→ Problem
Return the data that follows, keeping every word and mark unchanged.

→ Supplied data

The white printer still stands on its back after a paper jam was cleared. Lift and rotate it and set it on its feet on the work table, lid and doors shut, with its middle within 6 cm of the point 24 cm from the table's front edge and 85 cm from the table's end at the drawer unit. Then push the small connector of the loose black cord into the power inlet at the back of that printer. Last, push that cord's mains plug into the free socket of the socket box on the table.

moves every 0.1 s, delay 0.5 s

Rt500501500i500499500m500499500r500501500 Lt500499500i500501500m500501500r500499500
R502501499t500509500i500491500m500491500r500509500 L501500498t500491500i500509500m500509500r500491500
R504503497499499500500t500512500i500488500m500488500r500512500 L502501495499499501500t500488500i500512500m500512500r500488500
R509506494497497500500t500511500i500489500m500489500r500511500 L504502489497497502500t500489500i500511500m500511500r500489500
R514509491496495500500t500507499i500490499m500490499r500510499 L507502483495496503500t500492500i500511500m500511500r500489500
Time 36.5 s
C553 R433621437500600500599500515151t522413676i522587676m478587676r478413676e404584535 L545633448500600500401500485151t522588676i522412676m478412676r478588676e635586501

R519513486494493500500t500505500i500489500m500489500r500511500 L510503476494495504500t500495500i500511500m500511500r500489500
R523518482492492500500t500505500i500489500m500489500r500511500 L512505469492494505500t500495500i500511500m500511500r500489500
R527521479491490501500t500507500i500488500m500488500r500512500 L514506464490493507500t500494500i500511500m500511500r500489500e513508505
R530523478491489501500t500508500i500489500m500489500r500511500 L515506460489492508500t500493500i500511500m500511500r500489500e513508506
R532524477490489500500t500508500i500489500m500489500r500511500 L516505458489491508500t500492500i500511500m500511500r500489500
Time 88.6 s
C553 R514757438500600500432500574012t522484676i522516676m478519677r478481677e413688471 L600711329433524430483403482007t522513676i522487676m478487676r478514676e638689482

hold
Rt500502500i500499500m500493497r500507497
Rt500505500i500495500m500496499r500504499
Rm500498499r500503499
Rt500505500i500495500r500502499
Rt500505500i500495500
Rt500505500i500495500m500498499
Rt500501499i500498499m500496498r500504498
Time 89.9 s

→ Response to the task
The white printer still stands on its back after a paper jam was cleared. Lift and rotate it and set it on its feet on the work table, lid and doors shut, with its middle within 6 cm of the point 24 cm from the table's front edge and 85 cm from the table's end at the drawer unit. Then push the small connector of the loose black cord into the power inlet at the back of that printer. Last, push that cord's mains plug into the free socket of the socket box on the table.

moves every 0.1 s, delay 0.5 s

Rt500501500i500499500m500499500r500501500 Lt500499500i500501500m500501500r500499500
R502501499t500509500i500491500m500491500r500509500 L501500498t500491500i500509500m500509500r500491500
R504503497499499500500t500512500i500488500m500488500r500512500 L502501495499499501500t500488500i500512500m500512500r500488500
R509506494497497500500t500511500i500489500m500489500r500511500 L504502489497497502500t500489500i500511500m500511500r500489500
R514509491496495500500t500507499i500490499m500490499r500510499 L507502483495496503500t500492500i500511500m500511500r500489500
Time 36.5 s
C553 R433621437500600500599500515151t522413676i522587676m478587676r478413676e404584535 L545633448500600500401500485151t522588676i522412676m478412676r478588676e635586501

R519513486494493500500t500505500i500489500m500489500r500511500 L510503476494495504500t500495500i500511500m500511500r500489500
R523518482492492500500t500505500i500489500m500489500r500511500 L512505469492494505500t500495500i500511500m500511500r500489500
R527521479491490501500t500507500i500488500m500488500r500512500 L514506464490493507500t500494500i500511500m500511500r500489500e513508505
R530523478491489501500t500508500i500489500m500489500r500511500 L515506460489492508500t500493500i500511500m500511500r500489500e513508506
R532524477490489500500t500508500i500489500m500489500r500511500 L516505458489491508500t500492500i500511500m500511500r500489500
Time 88.6 s
C553 R514757438500600500432500574012t522484676i522516676m478519677r478481677e413688471 L600711329433524430483403482007t522513676i522487676m478487676r478514676e638689482

hold
Rt500502500i500499500m500493497r500507497
Rt500505500i500495500m500496499r500504499
Rm500498499r500503499
Rt500505500i500495500r500502499
Rt500505500i500495500
Rt500505500i500495500m500498499
Rt500501499i500498499m500496498r500504498
Time 89.9 s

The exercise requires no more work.